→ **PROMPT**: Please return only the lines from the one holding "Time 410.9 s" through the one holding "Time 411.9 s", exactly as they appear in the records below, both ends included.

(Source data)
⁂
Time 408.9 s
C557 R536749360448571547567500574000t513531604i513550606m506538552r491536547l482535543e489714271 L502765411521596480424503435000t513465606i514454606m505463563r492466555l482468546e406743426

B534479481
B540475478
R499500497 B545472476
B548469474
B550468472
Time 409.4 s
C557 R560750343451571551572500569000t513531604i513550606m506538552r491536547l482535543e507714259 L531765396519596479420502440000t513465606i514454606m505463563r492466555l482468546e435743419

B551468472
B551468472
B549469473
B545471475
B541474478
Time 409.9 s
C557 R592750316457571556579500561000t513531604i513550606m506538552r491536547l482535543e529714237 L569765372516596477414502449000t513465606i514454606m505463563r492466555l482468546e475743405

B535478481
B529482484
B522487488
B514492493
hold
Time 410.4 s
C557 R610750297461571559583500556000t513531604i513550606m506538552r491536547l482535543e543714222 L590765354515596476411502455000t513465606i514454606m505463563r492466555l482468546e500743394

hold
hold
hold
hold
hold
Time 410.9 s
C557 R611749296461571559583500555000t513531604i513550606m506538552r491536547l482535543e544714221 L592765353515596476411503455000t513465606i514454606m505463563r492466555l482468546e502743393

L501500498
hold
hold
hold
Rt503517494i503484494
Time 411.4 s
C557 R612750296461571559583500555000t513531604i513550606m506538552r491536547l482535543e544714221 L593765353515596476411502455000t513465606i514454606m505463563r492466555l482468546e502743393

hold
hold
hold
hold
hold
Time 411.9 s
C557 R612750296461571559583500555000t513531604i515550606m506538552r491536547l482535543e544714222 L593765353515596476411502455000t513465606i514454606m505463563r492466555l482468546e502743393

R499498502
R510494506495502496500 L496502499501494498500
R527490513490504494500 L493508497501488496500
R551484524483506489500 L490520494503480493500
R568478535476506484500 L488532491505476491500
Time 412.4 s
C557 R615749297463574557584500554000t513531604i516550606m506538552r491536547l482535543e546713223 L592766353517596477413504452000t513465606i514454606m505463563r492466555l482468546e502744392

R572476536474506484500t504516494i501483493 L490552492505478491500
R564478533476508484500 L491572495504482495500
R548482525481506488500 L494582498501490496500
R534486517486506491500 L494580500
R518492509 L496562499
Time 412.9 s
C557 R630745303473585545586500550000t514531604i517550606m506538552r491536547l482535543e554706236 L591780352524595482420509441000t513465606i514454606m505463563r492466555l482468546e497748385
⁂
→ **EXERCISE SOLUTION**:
Time 410.9 s
C557 R611749296461571559583500555000t513531604i513550606m506538552r491536547l482535543e544714221 L592765353515596476411503455000t513465606i514454606m505463563r492466555l482468546e502743393

L501500498
hold
hold
hold
Rt503517494i503484494
Time 411.4 s
C557 R612750296461571559583500555000t513531604i513550606m506538552r491536547l482535543e544714221 L593765353515596476411502455000t513465606i514454606m505463563r492466555l482468546e502743393

hold
hold
hold
hold
hold
Time 411.9 s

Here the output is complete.